= Lee Chiong Giam =

Singaporean diplomat and civil servant (died 2021)

Lee Chiong Giam (1941/2 – 10 March 2021) was a Singaporean diplomat and civil servant. Lee was part of the country's first generation of diplomats following independence in 1965. He served as the High Commissioner to Papua New Guinea from 1982 to 1999, High Commissioner to Fiji from 1997 to 2005, High Commissioner to Pakistan from 2006 to 2014, and Ambassador to East Timor from 2005 to 2014. Domestically, Lee was the longest-serving executive director of the People's Association (PA) from 1982 until 1999.

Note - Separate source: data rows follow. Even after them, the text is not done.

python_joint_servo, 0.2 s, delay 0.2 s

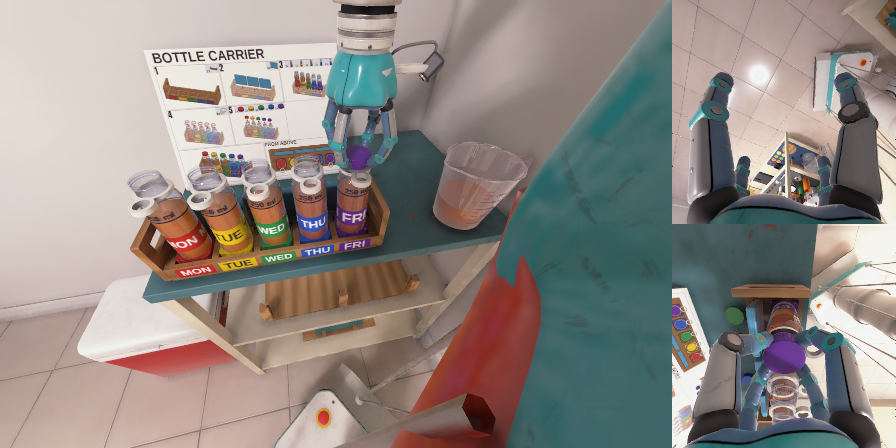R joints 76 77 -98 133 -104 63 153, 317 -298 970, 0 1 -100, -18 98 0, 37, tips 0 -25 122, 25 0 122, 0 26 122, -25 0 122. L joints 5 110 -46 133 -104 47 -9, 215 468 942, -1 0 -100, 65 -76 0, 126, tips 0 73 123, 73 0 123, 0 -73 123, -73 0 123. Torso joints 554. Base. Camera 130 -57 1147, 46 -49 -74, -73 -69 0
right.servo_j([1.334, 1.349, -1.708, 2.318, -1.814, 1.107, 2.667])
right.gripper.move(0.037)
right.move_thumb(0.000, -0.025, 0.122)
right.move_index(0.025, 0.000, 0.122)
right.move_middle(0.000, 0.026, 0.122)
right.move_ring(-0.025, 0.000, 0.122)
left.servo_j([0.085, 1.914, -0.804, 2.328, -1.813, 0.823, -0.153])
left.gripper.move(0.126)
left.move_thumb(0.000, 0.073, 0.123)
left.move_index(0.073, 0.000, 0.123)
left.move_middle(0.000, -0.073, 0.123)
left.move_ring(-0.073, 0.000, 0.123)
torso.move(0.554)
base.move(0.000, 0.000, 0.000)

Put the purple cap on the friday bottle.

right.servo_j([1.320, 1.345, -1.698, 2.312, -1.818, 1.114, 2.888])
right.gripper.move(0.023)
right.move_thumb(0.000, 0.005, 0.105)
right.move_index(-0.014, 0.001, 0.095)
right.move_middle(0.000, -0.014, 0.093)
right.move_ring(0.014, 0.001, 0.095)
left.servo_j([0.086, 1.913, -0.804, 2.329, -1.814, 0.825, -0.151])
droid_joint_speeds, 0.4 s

Lee attended Victoria School. He received his bachelor's degree in pharmacy in 1965. He worked at the Ministry of Health beginning in 1967, before being transferred to the Ministry of Foreign Affairs in 1969. Lee was appointed charge d'affaires at the Singaporean embassy in Cambodia from 1970 to 1973 during the Cambodian Civil War. He suffered minor injuries when a bomb exploded near the embassy in Phnom Penh.

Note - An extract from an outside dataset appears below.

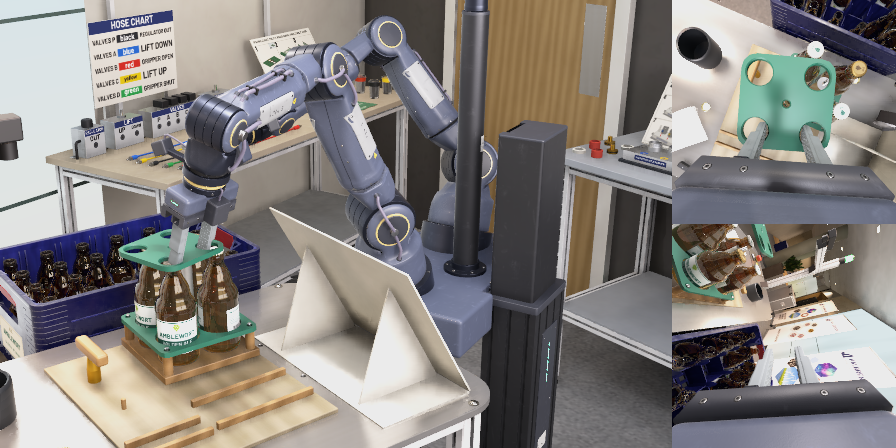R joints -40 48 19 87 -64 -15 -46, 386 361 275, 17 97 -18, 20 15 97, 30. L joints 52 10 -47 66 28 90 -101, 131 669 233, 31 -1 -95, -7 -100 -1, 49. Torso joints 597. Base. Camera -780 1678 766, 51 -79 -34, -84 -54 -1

He was promoted as Director of the regional and economic offices at Ministry of Foreign Affairs from 1975 to 1982.

In 1990, Lee was part of the delegation sent to the People's Republic of China to establish official diplomatic relations with the PRC.

According to Singaporean diplomat Tommy Koh, Lee was a supporter of East Timor and its development during the years following independence in 2002. Koh told the Straits Times, "He [Lee] admired that they had fought for independence. He felt they were brave people who had been hard done by some acts of injustice - and that Singapore should help them, not impede their progress." Lee served as Singapore's Ambassador from 2005 to 2014. In 2012, East Timorese President Jose Ramos-Horta awarded Lee the Order of Timor-Leste, the country's highest honor.

In 1982, Prime Minister Lee Kuan Yew appointed Lee as executive director of the People's Association (PA), a position he held from 1982 until 1999. He was awarded the gold Pingat Pentadbiran Awam (Public Administration Medal) in 1999 when he stepped down from the position. Lee Chiong Giam also received the Bintang Bakti Masyarakat (Public Service Star) in 2012.

Lee stepped down as deputy secretary of the MFA in 2011 and retired from the Ministry of Foreign Affairs (MFA) in 2014, but remained active in civil and international affairs. He later served on the boards of directors for Creative Malay Arts and Culture and the Puan Noor Aishah Intercultural Institute.

==Personal life==
Lee was married to Geok Lan and had three children.

In February 2021, Lee fell and hit his head at a gas station in Singapore. He spent two weeks in a coma, but died from complications of the fall on 10 March 2021, at the age of 79.